I wouldn't separate the entire file at once according to whitespace. Instead, I would scan the file letter-by-letter, saving every character in a buffer until I'm sure an identifier has been reached.
In pseudo-code:
clean buffer
for each letter l in file:
if l is '
toggle "character mode"
if l is "
toggle "string mode"
if l is a letter AND "character mode" is off AND "string mode" is off
add l to end of buffer
else
if buffer is NOT a keyword or a literal
add buffer to list of identifiers
clean buffer
Notice some lines here hide further complexity - for example, to check if the buffer is a literal you need to check for both true, false, and null.
In addition, there are more bugs in the pseudo-code - it will find identify things like the e and L parts of literals (e in floating-point literals, L in long literals) as well. I suggest adding additional "modes" to take care of them, but it's a bit tricky.
Also there are a few more things if you want to make sure it's accurate - for example you have to make sure you work with unicode. I would strongly recommend investigating the lexical structure of the language, so you won't miss anything.
EDIT:
This solution can easily be extended to deal with identifiers with numbers, as well as with comments.
Small bug above - you need to handle \" differently than ", same with \' and '.

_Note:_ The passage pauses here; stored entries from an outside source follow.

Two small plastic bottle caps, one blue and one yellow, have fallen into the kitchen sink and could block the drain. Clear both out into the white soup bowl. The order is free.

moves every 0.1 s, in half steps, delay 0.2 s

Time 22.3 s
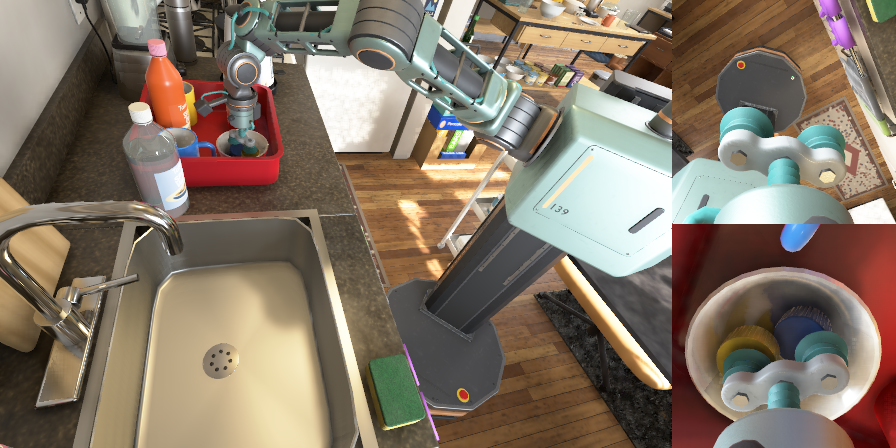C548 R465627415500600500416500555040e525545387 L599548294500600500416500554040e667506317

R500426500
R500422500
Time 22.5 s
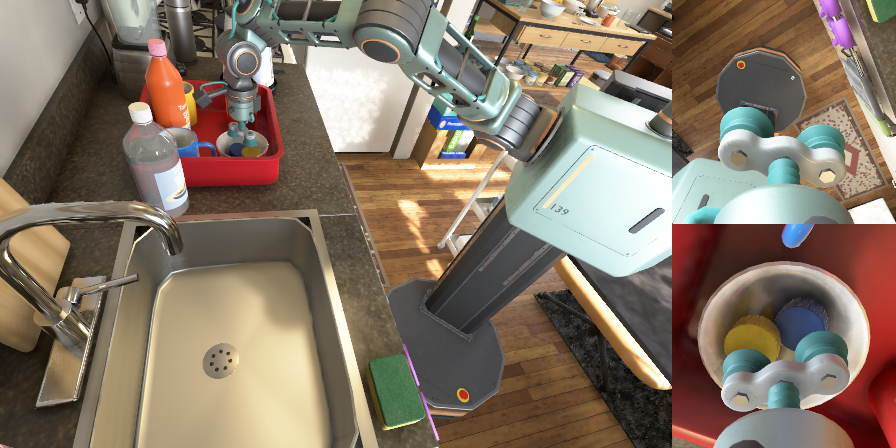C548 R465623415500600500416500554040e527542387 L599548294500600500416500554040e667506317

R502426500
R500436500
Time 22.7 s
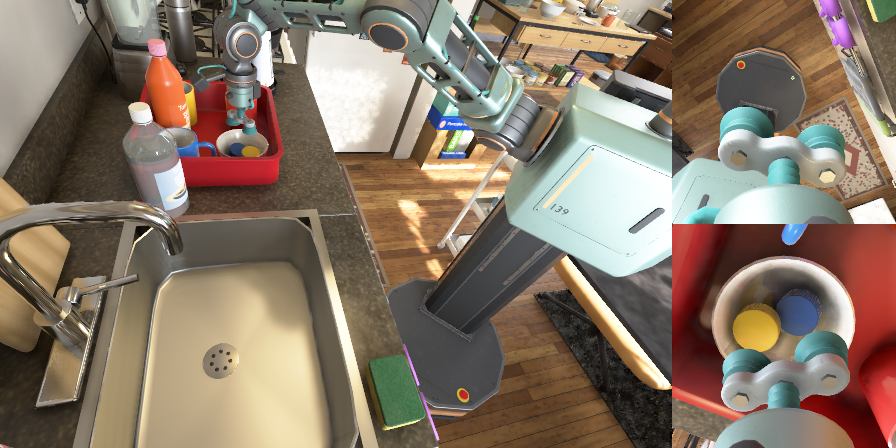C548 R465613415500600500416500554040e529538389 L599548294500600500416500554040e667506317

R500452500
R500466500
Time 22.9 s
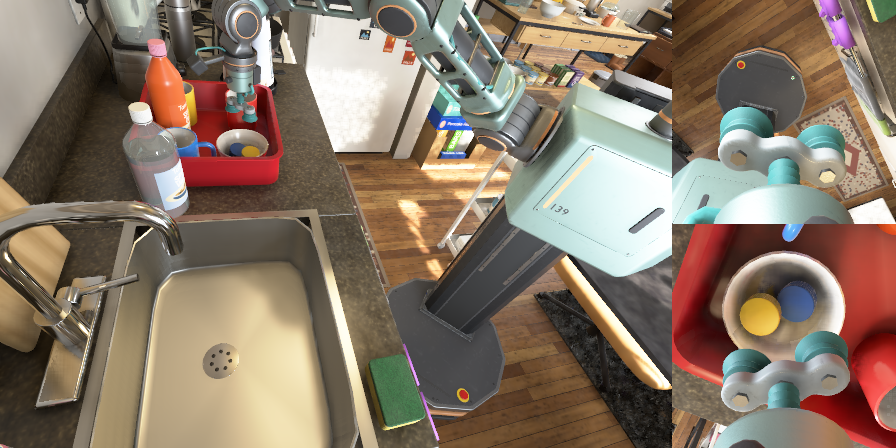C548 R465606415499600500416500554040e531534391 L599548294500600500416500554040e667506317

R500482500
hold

Wow, ok. Parsing is hard -- really hard -- to do right. Rolling your own java parser is going to be incredibly difficult to do right. You'll find there are a lot of edge cases you're just not prepared for. To really do it right, and handle all the edge cases, you'll need to write a real parser. A real parser is composed of a number of things:
A lexical analyzer to break the input up into logical chunks
A grammar to determine how to interpret the aforementioned chunks
The actual "parser" which is generated from the grammar using a tool like ANTLR
A symbol table to store identifiers in
An abstract syntax tree to represent the code you've parsed
Once you have all that, you can have a real parser. Of course you could skip the abstract syntax tree, but you need pretty much everything else. That leaves you with writing about 1/3 of a compiler. If you truly want to complete this project yourself, you should see if you can find an example for ANTLR which contains a preexisting java grammar definition. That'll get you most of the way there, and then you'll need to use ANTLR to fill in your symbol table.
Alternately, you could go with the clever solutions suggested by Little Bobby Tables (awesome name, btw Bobby).